À 14 heures, les cloches sonnent sombrement le glas. Dans l'église, un silence recueilli règne entre les travées. Sur le mur d'enceinte, quelques gerbes de marguerites, de lys ou de roses, toutes de couleur blanche, ont été déposées. «À Géraldine, notre soleil», pouvait-on lire sur l'une d'elles.

Le père de Géraldine parle de sa fille comme pour la présenter à l'assemblée, soulignant sa passion pour la musique. Des paroles apaisantes, avant l'évocation de ses derniers jours.

«Même s'il a eu du mal à cacher son émotion, il était incroyablement digne, raconte un témoin présent dans l'église. C'était prenant, dur et en même temps très beau. Dans un sanglot qu'il n'a pu réfréner, il a traduit l'effrayante attente de la terrible nouvelle».

Le comédien conclu par ces mots émouvants : «Les discours ne sont rien de plus qu'un tambour bruyant... Je pensais avoir toute la foi nécessaire pour déplacer des montagnes, mais si je n'ai pas d'amour, je n'ai rien.»

Venue du hameau voisin rendre un dernier hommage à la disparue, Nadine n'oubliera jamais les mots du pasteur pour décrire le calvaire vécu par Géraldine Giraud : « Il a dit : "Les lions ont déchiré ses vêtements". L'image est terrible. » Des mots terribles en effet, mais qui décrivent bien la folie meurtrière et bestiale dont ont été victimes les deux jeunes femmes.

Dernier repos

Maaike, la maman de Géraldine récite une prière, dans laquelle elle invoque le Seigneur en qui, malgré l'horreur, elle continue de croire. En chœur l'assemblée entonne des psaumes tirés d'une cantate de Jean-Sébastien Bach. « Auprès de toi, j'irai sans crainte, tranquille, à mon dernier repos.» Leurs voix ont résonné avec ferveur dans l'enceinte de la petite église. Pendant plus d'une heure et demi, l'assistance a communié dans la prière et partagé la douleur des familles.

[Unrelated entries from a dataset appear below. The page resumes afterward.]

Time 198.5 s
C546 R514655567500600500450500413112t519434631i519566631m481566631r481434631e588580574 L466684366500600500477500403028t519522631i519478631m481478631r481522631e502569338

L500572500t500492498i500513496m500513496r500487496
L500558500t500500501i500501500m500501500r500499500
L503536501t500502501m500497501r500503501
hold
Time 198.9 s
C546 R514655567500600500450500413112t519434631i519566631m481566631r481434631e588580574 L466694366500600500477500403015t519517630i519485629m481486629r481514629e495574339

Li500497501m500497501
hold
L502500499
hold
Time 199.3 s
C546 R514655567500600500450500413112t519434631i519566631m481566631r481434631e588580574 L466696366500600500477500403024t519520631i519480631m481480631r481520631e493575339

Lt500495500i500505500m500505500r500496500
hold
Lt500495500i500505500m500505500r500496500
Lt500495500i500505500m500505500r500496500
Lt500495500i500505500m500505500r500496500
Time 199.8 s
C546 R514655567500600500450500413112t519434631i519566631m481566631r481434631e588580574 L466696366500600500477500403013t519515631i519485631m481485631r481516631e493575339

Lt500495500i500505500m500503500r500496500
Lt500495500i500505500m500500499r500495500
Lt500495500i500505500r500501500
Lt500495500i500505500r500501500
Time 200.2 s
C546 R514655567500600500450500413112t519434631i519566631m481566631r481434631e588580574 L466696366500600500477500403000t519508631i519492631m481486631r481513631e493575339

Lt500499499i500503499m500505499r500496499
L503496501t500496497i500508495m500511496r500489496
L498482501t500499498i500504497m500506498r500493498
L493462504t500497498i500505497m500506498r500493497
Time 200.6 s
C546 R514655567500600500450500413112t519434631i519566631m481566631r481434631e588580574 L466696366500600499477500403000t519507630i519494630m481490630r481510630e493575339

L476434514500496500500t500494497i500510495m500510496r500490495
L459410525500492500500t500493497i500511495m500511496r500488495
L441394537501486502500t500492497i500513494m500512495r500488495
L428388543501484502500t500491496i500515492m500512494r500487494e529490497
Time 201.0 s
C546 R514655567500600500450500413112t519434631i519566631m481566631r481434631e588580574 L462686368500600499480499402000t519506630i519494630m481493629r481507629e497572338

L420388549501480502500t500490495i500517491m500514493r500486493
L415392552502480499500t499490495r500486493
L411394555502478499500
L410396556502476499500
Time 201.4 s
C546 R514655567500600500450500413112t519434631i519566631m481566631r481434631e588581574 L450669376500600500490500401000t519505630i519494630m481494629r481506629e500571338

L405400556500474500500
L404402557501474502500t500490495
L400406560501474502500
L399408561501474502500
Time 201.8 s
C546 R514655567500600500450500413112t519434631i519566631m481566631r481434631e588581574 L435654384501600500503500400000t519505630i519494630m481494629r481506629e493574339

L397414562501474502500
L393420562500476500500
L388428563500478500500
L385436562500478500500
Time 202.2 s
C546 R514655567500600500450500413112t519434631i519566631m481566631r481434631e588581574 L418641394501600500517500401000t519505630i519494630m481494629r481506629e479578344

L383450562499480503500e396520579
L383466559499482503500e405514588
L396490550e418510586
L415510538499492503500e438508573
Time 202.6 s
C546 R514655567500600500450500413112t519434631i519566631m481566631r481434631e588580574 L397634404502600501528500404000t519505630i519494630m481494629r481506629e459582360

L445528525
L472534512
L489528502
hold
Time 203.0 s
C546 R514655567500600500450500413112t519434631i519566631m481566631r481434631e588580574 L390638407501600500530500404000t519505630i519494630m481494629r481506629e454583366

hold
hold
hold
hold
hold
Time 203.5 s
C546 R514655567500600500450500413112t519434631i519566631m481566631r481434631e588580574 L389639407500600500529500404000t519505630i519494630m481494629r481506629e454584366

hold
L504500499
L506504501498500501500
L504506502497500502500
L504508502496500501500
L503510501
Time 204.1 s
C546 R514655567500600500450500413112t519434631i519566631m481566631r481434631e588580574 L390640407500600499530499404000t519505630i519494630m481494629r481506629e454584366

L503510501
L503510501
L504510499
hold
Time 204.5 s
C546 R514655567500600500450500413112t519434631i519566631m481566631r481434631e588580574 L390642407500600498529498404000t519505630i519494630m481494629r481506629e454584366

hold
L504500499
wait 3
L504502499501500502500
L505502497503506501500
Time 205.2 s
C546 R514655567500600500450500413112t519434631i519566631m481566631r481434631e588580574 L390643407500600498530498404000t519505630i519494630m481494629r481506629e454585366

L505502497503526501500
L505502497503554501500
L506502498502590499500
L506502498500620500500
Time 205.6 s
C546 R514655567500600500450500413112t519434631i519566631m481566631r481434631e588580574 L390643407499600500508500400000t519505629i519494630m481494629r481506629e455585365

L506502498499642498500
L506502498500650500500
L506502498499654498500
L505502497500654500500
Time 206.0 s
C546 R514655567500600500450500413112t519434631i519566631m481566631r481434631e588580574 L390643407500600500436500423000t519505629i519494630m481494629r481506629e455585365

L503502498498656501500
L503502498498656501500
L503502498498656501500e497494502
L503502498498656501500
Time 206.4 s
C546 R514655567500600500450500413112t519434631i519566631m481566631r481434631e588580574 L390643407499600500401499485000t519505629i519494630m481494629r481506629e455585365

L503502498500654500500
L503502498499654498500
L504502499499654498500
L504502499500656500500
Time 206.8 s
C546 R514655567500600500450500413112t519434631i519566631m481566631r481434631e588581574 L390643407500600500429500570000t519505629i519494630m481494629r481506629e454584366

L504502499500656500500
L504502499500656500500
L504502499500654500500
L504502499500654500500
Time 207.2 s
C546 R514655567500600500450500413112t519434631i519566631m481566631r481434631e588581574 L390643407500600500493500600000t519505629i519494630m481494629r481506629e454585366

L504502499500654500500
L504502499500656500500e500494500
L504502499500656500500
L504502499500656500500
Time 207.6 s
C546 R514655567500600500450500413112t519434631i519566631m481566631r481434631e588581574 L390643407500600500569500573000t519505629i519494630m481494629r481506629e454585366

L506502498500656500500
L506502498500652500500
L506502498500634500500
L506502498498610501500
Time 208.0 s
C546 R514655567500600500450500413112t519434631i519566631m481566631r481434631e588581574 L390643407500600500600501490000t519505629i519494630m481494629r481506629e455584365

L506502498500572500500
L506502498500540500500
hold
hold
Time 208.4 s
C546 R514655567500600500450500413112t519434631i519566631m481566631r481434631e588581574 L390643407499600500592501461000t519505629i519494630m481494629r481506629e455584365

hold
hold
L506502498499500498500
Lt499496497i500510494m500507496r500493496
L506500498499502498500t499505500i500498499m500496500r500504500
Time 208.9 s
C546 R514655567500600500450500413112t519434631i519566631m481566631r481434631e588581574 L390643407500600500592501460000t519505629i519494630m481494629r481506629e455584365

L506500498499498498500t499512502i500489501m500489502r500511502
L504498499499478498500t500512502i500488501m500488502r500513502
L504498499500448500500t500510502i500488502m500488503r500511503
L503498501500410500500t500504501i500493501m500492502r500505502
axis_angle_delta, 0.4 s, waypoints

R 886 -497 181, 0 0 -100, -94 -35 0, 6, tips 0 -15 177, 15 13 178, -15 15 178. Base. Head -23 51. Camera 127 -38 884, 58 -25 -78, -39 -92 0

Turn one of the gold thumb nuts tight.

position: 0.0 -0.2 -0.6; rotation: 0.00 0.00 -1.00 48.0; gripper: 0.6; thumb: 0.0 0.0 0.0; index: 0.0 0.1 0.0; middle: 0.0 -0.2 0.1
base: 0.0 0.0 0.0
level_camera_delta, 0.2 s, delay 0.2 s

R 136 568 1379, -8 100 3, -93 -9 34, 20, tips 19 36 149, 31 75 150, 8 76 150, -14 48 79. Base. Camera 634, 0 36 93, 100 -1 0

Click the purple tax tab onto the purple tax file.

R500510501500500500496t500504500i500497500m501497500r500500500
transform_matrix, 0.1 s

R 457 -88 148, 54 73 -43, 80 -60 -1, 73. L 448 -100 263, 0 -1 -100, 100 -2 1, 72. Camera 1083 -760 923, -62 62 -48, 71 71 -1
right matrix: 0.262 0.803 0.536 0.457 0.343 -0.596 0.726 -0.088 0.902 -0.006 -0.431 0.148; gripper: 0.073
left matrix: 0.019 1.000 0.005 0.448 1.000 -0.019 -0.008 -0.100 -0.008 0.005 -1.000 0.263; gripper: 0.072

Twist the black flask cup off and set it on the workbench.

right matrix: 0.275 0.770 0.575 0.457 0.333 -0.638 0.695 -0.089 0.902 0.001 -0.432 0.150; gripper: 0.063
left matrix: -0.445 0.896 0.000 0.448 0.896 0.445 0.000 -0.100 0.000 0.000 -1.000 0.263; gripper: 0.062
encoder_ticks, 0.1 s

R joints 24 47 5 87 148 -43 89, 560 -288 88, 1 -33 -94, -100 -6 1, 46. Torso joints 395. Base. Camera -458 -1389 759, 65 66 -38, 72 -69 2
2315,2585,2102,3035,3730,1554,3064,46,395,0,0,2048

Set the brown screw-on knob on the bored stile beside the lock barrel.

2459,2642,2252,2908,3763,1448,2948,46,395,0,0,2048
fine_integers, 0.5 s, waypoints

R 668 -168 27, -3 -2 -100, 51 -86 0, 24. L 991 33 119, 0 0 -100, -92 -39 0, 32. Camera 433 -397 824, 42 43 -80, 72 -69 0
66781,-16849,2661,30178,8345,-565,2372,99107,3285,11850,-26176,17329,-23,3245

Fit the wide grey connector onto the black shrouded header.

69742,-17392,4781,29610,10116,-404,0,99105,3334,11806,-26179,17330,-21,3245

À la sortie de l'église, les proches ont ouvert la lente procession qui menait Géraldine vers sa dernière demeure. Roland Giraud et son épouse ont suivi le corbillard, seuls, à l'abri des regards, dans leur voiture. Les yeux cachés derrière des lunettes noires, le comédien et son épouse, n'ont néanmoins pas réussi à masquer la douleur qui les envahissait. Ensemble, ils ont avancé dignement jusqu'au cimetière du petit village de La Postolle.

C'est là, au milieu des champs, qu'à jamais reposera Géraldine Giraud. Pendant ce temps, non loin de là, à Auxerre, l'enquête se poursuit sur le principal suspect. Mis en examen pour l'assassinat des deux jeunes femmes, il était entendu le 20 décembre, par le juge d'instruction de Sens, Mickael Ghir.